Il bellissimo strumentale "World without end" è un flebile motivo di sollievo: le atmosfere restano oscure, ma qui i Twelfth Night sembrano  volerci ricordare di essere comunque legati al progressive, seppur fatto a modo loro. L'intermezzo contiene anche alcuni spunti delicati e sognanti, che non ritroveremo più nel corso del''album.

Il gruppo però gioca con noi, ci prende quasi in giro (nel senso più buono del termine), mischiando le carte in tavola.

Ecco quindi, dopo un accenno al prog, una virata verso la new wave (con batteria in primo piano): la title track. Il tutto però appare più stereotipato, e si distacca nettamente da quanto fatto in precedenza. Il brano è piacevole e si lascia ascoltare, ma si lascia infatuare dal morbo del pop anni '80.

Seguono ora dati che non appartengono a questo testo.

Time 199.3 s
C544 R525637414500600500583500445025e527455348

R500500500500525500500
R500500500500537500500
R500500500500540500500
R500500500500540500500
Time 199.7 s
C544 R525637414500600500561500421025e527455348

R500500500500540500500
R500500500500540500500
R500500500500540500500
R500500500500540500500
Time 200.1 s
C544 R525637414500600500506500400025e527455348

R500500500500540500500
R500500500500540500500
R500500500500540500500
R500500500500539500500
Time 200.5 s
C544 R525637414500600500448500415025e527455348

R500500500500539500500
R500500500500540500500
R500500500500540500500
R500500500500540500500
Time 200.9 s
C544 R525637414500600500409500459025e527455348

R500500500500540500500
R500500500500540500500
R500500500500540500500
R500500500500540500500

"The poet sniffs a flower" è uno strumentale bello e coinvolgente, con atmosfere rilassate e interessanti. Il gruppo mantiene una compattezza encomiabile, anche quando il tutto acquista vigore, con una seconda parte più movimentata e frenetica. Le chitarre sono allora in primo piano, ma non eccedono in eccessivi virtuosismi.
Il capolavoro nel capolavoro è "Creepshow".
Apoteosi delle ideologie del leader, presenta un testo da sagra dell'imperfetto e del macabro (riprende sotto questo aspetto qualcosa da film come Freaks).  I veri fenomeni da baraccone sono coloro che pagano per vedere uno spettacolo così agghiacciante, coloro che utilizzano le menomazioni umane per fare spettacolo. Mann è qui particolarmente ispirato e cattivo: ascoltate l'urlo allucinato e rabbioso a metà brano.
La seconda parte presenta anche deliziosi spunti strumentali, ma è il vocalist a dettare i tempi, a far evolvere il brano verso coraggiose intuizioni (il lungo parlato potrebbe apparire noioso, ma è fondamentale nel contesto di questo brano).

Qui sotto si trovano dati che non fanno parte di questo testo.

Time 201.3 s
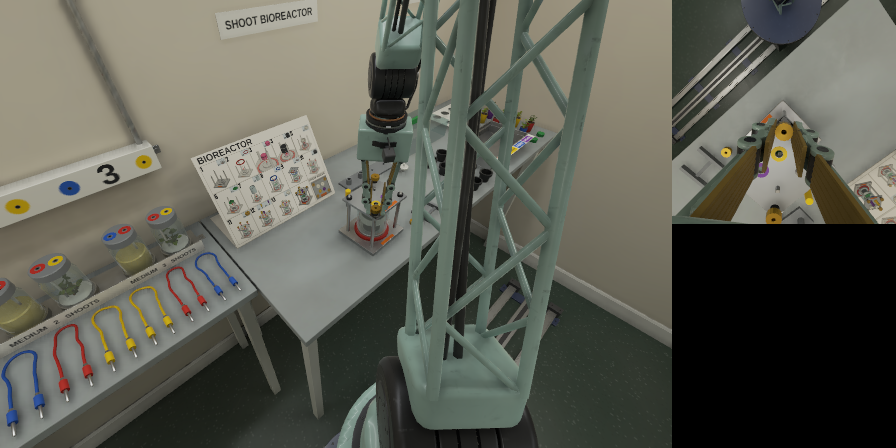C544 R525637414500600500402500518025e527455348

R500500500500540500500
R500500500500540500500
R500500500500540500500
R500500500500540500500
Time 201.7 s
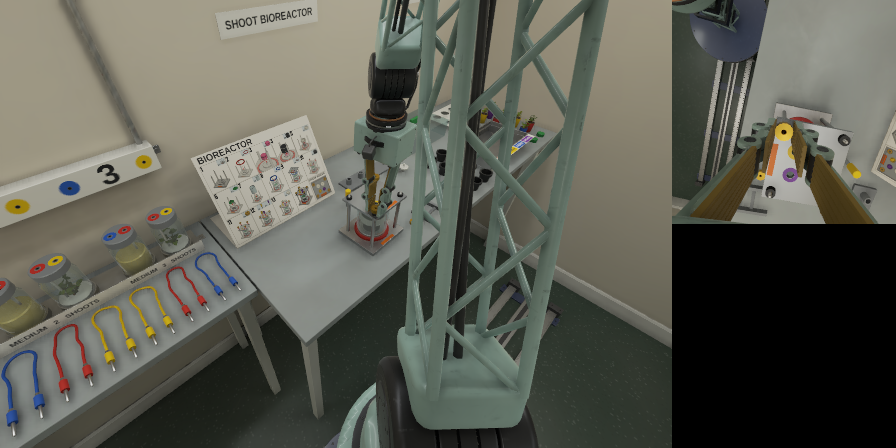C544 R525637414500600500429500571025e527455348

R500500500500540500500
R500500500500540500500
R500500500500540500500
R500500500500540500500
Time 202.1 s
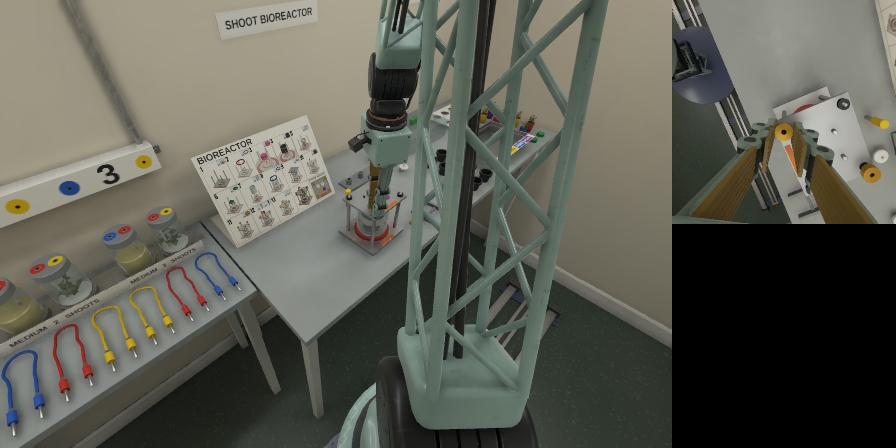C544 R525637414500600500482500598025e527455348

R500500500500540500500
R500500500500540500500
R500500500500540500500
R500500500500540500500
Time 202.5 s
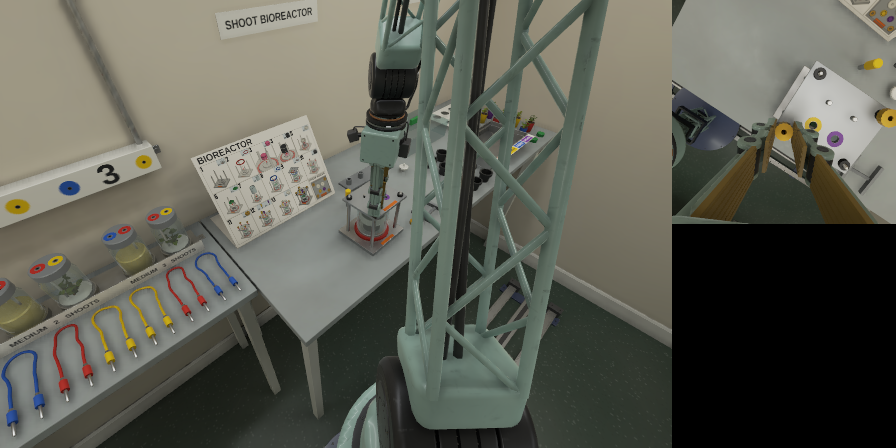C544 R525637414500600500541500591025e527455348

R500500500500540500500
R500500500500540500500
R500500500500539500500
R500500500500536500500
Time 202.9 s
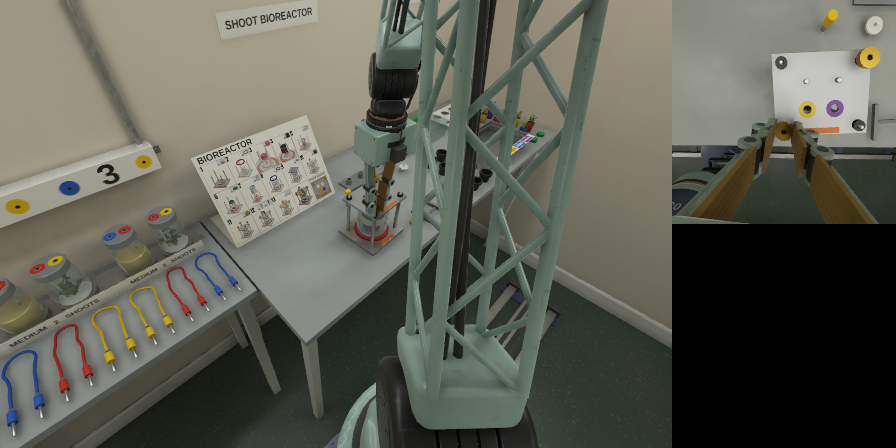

L'album si chiude con la rassegnata "Love song". Tutto è più delicato e la rabbia sembra ormai finita: il ritornello riprtuto numerose volte ci conduce alla fine del viaggio, e lo fa nel migliore dei modi.

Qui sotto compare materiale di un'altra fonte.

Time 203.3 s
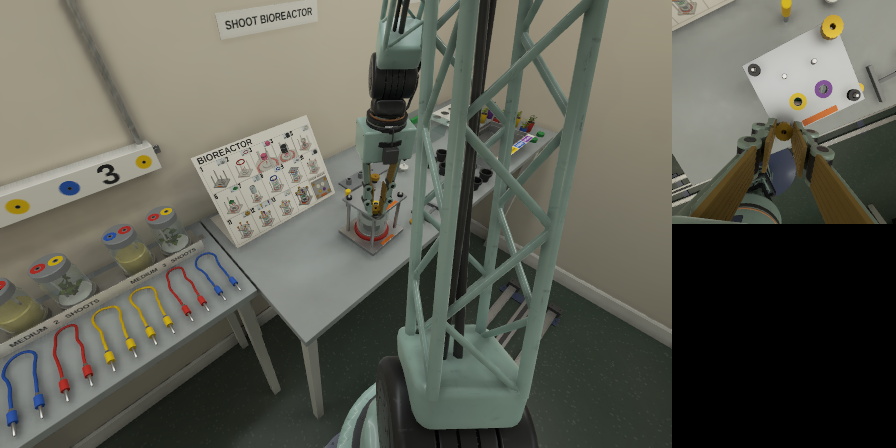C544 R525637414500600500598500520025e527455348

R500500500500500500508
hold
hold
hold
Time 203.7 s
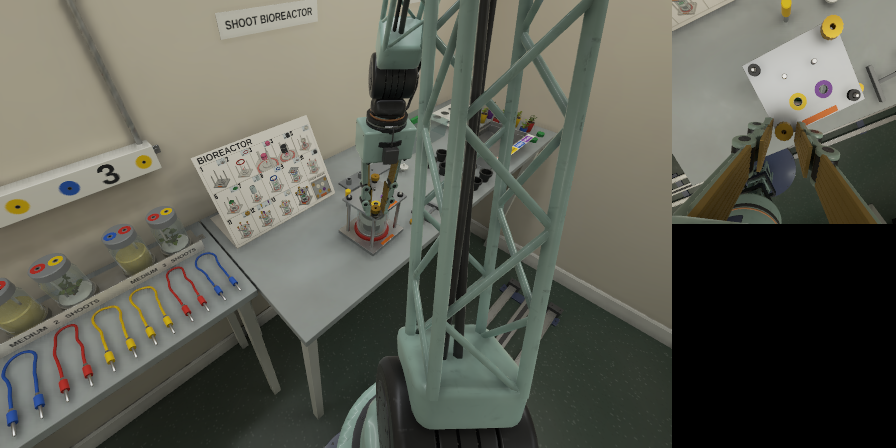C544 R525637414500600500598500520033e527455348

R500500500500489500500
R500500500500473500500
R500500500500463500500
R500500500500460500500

Purtroppo il magnifico idillio creato dal gruppo si spezzerà di lì a poco: Mann abbandonerà il gruppo alla fine del tour, lasciando un vuoto incolmabile per le sorti dei Twelfth. Andy Sears (il nuovo cantante) non saprà ripetere le gesta del predecessore ed il gruppo si smembrerà di lì a poco.

La parola fine sui Twelfth Night la metterà un tragico evento: Geoff Mann muore nel 1993, stroncato da un cancro.